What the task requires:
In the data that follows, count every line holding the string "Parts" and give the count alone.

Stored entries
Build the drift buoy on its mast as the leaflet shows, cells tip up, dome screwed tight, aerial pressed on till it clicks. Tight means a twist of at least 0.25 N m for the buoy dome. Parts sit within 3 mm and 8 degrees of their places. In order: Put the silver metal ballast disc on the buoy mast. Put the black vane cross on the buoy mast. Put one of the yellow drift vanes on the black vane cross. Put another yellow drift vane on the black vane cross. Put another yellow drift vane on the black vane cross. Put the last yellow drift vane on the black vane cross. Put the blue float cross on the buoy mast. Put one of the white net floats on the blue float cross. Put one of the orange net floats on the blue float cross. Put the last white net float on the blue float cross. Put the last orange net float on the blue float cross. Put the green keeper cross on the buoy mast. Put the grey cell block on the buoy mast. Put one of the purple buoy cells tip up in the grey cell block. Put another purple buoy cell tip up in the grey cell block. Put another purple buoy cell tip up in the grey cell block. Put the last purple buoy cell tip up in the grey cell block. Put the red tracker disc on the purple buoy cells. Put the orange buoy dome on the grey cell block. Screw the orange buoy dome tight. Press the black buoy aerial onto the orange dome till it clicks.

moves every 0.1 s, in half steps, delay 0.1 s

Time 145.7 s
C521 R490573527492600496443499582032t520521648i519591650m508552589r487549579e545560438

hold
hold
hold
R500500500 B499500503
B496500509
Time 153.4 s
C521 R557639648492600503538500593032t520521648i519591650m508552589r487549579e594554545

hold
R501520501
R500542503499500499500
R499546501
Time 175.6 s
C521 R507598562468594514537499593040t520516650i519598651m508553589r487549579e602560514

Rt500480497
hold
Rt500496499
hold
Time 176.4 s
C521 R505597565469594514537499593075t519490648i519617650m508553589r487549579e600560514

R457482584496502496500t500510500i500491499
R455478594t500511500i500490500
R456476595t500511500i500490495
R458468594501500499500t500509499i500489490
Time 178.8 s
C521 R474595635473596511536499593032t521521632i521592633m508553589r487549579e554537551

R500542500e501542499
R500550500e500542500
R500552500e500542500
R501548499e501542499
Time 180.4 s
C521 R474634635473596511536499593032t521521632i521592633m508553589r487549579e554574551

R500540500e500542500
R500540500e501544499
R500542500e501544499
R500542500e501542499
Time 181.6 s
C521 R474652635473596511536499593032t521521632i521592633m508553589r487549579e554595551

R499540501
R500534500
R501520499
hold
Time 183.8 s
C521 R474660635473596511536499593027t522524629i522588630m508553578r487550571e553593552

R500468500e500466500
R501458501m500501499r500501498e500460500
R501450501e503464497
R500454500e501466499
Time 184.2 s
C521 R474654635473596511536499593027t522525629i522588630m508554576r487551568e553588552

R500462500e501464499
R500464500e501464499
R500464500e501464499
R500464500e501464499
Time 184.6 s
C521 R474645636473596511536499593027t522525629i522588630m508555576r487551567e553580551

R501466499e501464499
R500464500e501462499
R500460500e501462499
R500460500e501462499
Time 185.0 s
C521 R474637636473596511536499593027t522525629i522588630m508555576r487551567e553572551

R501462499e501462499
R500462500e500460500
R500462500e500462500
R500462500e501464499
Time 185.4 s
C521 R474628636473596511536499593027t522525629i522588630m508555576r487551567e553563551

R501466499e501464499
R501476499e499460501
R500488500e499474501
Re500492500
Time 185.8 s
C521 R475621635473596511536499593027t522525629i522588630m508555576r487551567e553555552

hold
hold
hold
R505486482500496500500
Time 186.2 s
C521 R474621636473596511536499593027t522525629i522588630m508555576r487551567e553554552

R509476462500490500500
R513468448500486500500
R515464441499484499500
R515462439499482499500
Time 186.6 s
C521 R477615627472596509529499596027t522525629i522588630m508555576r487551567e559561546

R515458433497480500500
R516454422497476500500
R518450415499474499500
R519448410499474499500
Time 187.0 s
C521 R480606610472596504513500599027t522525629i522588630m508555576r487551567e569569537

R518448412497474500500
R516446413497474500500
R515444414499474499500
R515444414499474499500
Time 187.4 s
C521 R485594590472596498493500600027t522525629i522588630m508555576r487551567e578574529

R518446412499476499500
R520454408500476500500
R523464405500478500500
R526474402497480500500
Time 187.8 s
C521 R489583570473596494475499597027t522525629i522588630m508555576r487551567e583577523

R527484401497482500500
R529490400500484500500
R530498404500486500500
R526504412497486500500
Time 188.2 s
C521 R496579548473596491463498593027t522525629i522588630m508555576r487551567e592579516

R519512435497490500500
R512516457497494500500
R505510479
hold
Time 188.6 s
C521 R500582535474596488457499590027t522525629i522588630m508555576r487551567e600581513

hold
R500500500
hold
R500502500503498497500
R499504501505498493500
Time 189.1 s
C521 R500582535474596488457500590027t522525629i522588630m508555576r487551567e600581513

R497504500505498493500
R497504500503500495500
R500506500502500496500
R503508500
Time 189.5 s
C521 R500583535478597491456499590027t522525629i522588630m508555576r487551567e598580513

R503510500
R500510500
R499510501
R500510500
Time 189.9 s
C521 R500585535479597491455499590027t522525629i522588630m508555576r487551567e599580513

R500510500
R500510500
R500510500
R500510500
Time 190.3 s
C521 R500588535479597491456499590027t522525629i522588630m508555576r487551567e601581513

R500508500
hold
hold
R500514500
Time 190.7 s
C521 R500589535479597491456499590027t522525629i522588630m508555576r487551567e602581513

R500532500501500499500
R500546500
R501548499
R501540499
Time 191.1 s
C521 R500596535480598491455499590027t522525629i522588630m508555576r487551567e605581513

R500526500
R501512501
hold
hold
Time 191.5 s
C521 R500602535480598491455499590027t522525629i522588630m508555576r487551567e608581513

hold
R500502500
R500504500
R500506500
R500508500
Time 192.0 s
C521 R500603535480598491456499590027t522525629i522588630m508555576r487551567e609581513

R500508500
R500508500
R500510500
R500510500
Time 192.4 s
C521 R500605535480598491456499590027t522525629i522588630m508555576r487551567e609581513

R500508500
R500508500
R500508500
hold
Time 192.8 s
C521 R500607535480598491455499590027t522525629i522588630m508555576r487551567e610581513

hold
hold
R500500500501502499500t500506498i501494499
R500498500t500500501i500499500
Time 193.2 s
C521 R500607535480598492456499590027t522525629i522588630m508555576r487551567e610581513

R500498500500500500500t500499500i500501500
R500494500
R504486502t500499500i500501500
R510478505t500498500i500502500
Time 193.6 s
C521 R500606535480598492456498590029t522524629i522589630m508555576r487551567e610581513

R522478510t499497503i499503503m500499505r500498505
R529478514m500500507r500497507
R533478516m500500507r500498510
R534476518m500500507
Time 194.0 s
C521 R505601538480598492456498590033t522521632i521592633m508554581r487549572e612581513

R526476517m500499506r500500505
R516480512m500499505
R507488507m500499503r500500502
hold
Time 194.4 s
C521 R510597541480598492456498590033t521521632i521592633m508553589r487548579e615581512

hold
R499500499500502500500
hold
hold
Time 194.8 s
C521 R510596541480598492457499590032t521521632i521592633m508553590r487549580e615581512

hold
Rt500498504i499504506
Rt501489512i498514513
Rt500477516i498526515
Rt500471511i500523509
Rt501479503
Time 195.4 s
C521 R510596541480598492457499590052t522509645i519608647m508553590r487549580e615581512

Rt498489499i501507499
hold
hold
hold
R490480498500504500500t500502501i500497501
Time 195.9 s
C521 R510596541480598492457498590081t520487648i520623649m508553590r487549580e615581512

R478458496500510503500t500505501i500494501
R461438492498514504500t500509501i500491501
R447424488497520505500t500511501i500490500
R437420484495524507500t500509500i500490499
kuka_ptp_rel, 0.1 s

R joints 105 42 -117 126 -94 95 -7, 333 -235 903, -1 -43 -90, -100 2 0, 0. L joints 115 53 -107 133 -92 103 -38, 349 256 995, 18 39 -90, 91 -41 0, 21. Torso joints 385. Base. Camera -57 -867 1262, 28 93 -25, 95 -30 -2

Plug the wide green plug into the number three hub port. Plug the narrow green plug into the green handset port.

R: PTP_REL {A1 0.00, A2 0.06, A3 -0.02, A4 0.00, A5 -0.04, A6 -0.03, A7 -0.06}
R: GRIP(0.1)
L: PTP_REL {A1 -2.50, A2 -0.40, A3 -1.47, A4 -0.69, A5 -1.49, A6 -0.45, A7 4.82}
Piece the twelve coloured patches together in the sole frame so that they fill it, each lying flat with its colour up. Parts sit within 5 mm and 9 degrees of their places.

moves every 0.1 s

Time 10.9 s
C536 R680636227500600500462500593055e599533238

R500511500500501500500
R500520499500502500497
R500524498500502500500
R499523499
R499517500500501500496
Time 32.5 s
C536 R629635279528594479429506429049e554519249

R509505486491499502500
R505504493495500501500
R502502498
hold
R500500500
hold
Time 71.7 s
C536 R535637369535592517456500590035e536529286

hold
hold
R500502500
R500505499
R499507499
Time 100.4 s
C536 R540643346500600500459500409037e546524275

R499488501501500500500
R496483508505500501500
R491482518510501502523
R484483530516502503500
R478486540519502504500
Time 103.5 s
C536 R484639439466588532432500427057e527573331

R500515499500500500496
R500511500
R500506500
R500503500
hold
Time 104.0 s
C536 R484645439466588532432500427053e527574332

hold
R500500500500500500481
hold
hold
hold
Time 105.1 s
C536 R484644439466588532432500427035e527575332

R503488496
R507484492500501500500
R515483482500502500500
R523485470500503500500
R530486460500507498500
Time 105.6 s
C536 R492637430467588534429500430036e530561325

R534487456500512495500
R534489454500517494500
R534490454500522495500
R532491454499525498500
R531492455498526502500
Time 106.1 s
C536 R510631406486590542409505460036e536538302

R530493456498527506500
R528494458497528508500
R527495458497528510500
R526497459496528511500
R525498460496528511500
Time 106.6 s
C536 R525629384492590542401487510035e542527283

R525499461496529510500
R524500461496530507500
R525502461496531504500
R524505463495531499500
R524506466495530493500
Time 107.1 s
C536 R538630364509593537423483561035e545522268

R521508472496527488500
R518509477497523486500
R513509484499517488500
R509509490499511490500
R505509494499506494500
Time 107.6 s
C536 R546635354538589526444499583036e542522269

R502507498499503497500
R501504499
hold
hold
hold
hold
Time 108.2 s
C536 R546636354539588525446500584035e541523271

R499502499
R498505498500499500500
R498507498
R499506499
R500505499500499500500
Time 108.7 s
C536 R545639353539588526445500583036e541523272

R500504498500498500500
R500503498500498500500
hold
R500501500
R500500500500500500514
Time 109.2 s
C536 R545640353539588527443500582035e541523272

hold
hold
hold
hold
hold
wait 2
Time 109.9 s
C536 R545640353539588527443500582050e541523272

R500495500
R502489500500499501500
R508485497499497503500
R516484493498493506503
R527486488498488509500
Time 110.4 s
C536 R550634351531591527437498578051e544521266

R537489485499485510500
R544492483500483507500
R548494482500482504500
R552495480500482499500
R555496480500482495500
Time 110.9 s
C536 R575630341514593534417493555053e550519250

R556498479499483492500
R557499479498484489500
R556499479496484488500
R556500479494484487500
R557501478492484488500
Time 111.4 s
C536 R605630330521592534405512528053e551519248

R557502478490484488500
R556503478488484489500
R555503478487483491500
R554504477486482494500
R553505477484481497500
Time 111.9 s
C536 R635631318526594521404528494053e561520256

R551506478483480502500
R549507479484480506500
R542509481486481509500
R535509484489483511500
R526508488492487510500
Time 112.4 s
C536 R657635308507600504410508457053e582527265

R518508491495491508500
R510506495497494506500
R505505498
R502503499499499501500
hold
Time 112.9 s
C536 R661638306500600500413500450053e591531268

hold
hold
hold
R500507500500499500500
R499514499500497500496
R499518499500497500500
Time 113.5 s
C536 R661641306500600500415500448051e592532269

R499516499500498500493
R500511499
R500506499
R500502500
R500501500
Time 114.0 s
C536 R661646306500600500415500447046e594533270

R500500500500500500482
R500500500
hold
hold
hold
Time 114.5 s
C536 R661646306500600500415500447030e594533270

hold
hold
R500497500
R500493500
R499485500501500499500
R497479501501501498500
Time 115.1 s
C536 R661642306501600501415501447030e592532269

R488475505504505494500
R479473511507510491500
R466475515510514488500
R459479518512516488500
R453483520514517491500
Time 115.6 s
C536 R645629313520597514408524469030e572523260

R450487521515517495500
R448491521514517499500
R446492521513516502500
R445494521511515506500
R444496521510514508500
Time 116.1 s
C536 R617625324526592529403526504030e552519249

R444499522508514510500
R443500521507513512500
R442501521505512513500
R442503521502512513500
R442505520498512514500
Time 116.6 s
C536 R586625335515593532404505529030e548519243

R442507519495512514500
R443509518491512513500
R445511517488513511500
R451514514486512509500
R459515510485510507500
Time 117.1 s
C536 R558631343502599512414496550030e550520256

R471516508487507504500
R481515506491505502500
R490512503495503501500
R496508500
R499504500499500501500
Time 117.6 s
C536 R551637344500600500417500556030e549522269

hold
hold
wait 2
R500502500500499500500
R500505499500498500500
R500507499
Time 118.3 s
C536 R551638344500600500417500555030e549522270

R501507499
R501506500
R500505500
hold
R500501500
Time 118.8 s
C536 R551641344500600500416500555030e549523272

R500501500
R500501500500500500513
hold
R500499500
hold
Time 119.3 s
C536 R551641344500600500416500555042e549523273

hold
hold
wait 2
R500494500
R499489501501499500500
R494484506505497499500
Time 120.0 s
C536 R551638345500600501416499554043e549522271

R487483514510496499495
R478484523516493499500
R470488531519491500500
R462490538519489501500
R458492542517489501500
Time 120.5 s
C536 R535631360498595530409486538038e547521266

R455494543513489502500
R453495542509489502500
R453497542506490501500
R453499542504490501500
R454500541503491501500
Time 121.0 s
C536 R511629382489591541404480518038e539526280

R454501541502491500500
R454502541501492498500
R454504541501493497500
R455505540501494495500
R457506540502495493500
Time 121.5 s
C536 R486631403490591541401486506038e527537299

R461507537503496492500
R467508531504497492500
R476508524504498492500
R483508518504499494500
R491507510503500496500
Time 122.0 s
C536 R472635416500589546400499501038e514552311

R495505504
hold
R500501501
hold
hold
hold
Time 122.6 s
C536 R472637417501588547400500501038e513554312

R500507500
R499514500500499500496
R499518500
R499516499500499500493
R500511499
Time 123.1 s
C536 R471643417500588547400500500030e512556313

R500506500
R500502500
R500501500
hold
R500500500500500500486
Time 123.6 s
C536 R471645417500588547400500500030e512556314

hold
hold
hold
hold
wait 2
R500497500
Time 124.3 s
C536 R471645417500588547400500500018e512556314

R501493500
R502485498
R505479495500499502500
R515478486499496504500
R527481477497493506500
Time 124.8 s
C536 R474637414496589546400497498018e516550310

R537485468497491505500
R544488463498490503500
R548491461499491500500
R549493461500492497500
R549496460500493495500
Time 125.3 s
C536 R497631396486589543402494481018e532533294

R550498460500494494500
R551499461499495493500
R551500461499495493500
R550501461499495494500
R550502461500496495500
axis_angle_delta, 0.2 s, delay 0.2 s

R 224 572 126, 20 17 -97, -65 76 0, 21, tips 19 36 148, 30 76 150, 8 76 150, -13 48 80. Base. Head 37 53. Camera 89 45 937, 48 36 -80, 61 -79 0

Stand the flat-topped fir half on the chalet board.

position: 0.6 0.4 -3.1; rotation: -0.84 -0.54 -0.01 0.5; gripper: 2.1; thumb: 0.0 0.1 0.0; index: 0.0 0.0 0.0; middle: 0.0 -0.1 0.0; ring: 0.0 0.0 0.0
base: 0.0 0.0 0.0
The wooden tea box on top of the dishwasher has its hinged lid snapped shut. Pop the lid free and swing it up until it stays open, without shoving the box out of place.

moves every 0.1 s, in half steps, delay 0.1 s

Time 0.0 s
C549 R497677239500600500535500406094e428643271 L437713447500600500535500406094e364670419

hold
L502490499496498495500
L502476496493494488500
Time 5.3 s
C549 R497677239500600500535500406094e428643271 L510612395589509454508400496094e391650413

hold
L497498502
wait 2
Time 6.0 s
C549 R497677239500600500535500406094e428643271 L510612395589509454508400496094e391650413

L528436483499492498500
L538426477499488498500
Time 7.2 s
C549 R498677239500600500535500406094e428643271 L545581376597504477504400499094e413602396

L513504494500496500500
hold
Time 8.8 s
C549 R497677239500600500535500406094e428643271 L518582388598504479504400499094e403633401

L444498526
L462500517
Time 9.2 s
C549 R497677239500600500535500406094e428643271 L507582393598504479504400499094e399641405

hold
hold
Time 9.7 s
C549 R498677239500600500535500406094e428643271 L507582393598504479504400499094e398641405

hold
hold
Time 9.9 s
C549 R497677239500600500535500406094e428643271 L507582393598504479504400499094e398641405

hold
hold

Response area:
2